Este caso abrió la discusión y recordó que, bajo el lema de “Prohibido Prohibir", el Mayo francés había defendido la abolición de las leyes de “edad de consentimiento" y que muchos pensadores de izquierda se manifestaron en defensa de las relaciones sexuales con menores, entre ellos, Michel Foucault, Roland Barthes, Jean-Paul Sartre y Simone de Beauvoir. En 1977, Sartre, Barthes y Beauvoir firmaron un artículo en Le Monde apoyando a hombres acusados de tener sexo con niñxs, y el diario Libération, cofundado por Sartre, defendía a los pedófilos por considerarlos una minoría dis­criminada, publicaba avisos personales de adultos buscando sexo con menores, y tenía en su staff a luchadores por el derecho a tener relaciones sexuales con niñxs.

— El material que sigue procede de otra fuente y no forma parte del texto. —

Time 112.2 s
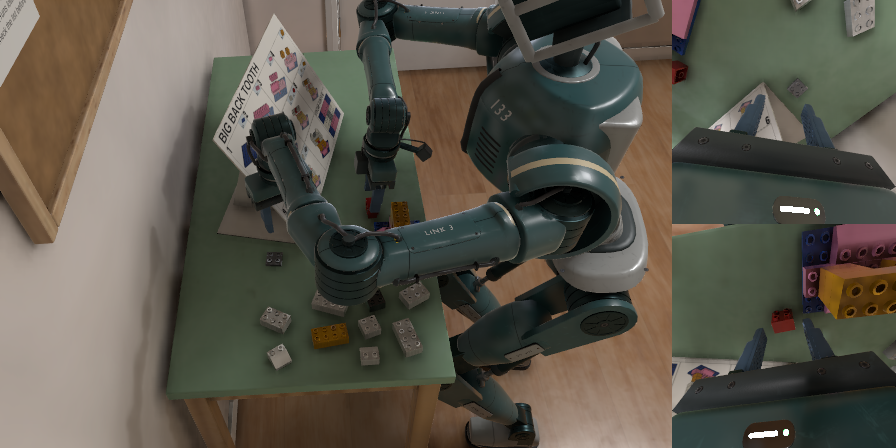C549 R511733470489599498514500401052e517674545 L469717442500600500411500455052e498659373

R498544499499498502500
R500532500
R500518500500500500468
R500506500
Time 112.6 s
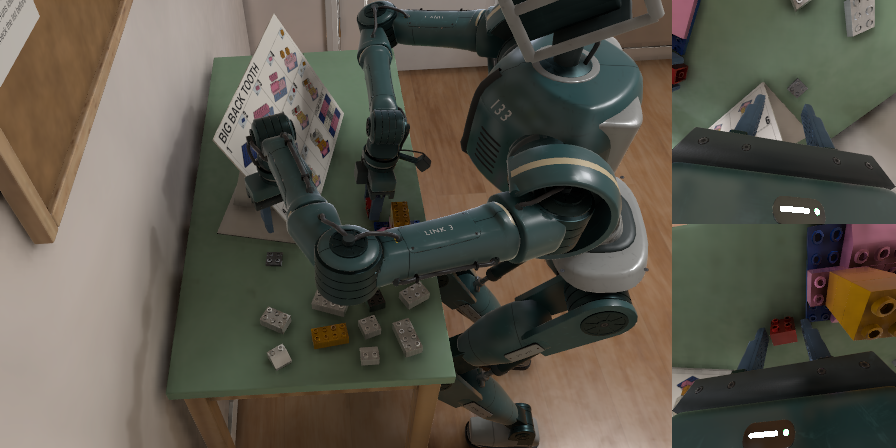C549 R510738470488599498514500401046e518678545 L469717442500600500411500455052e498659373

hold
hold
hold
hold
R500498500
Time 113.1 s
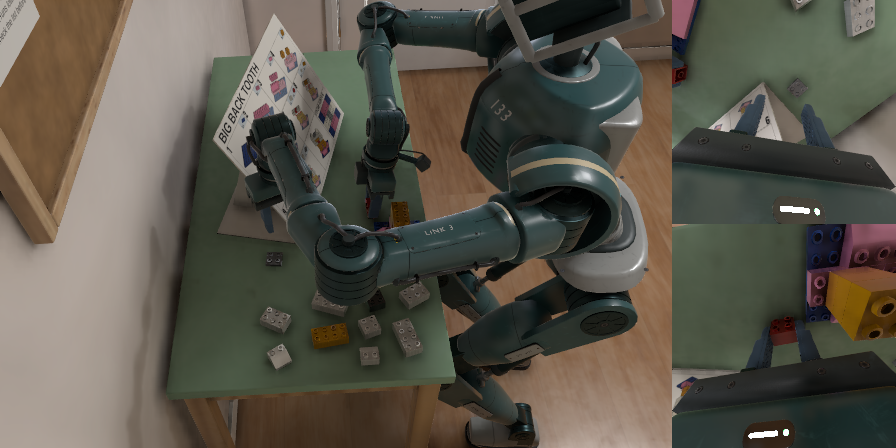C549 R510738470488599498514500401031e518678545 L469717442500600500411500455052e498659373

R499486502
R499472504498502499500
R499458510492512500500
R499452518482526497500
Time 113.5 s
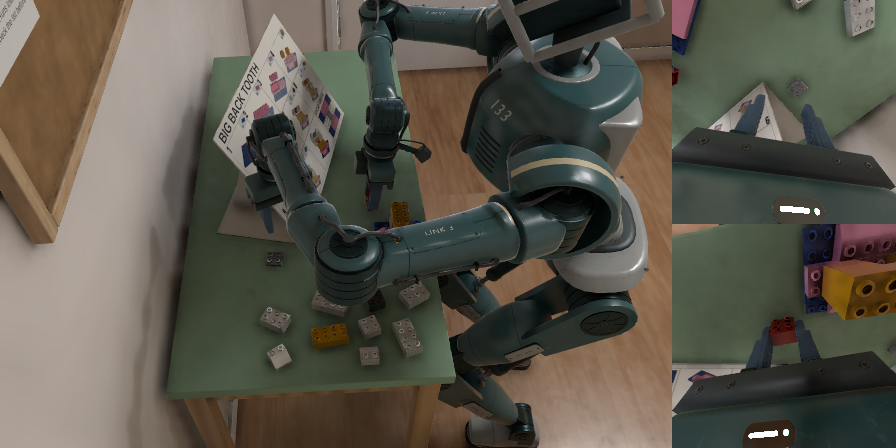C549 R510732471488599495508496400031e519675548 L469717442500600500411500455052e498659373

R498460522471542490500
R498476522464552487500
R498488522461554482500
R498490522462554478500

En su libro sobre la noción de pedofilia en la década de 1970, L’Enfant Interdit [El niño prohibido] el sociólogo Pierre Verdrager dice que a los defensores de esa práctica los unía la convicción de que Francia tenía una “aristocracia" que no debía someterse a las mismas normas de conducta que la “gente común". Según Verdrager, a los franceses los escandalizaba la apología de la pedofilia pero los escritores eran considerados parte de esa élite y se esperaba que se involucraran en actos de transgresión moral (Onishi, 2020: párr. 20).

Bernard Pivot, que invitó varias a veces a Matzneff a su programa Apostrophes, argu­menta que en la década de 1980: “la literatura era más importante que la moral" (Onishi, 2020: párr. 23). La mención de la moral para descalificar el reclamo es un mecanismo frecuente porque la literatura contesta la moral, que es conservadora. El abuso y violación de niñxs y mujeres, la violencia sexual, son crímenes contra la integridad de las personas, no pueden ser enarbolados como símbolo de autonomía estética, ni de rebeldía contra la moral vigente, ni de una élite que se arroga prerrog­ativas (gustos) especiales. El movimiento de mujeres revierte eso. A comienzos de 2020, la editorial francesa Gallimard -que venía publicando el diario de Matzneff

desde 1990- anunció que no va a seguir publicándolo y el ministro de Cultura, Franck Riester, advirtió que va a reconsiderar la pensión literaria que recibe el escritor (Onishi, 2020: párr. 7).

La pedofilia de Matzneff “es información que siempre estuvo disponible -dice Anne- Claude Ambroise-Rendu, autora de Histoire de lapédophilie-, que los contemporáneos de Matzneff conocían perfectamente, y hasta se han publicado estudios académicos sobre el tema” (Onishi, 2020: párr. 8; el destacado es mío). Matzneff es producto y beneficiario del Mayo francés y de sus ideas sobre moral, escritores y literatura; y, como Lolita, él también (sus actos y su obra) está siendo recontextualizado en la lectura actual, que no tolera una cultura que legitime el orden sexual que se está tratando de impugnar.

Existen muchos Matzneff y el orden imperante a subvertir hoy es el de Lolita. De lo que se trata no es de la moralidad de la obra sino de la existencia social de la litera­tura, que no se reduce a lo representativo y que tiene la capacidad de hacer ingresar al horizonte de expectativas ciertas experiencias que salen a la luz por primera vez en la literatura, y de expandir comportamientos sociales hacia nuevos deseos.

En tanto un lector no es un consumidor, ni un visitante, ni un “receptor”, sino que el lector produce la lectura del texto en la experiencia que tiene de este, la pregunta sobre “¿Qué hacemos con Lolita?” actualiza un sentido del texto al modo en que “se lee” hoy y en el que nos relacionamos con ese texto en las condiciones actuales. Iluminando, quizás incluso trazando, con los cambios en su recepción una historia del desarrollo de la sensibilidad ética, esta vez de los lectores y de la literatura.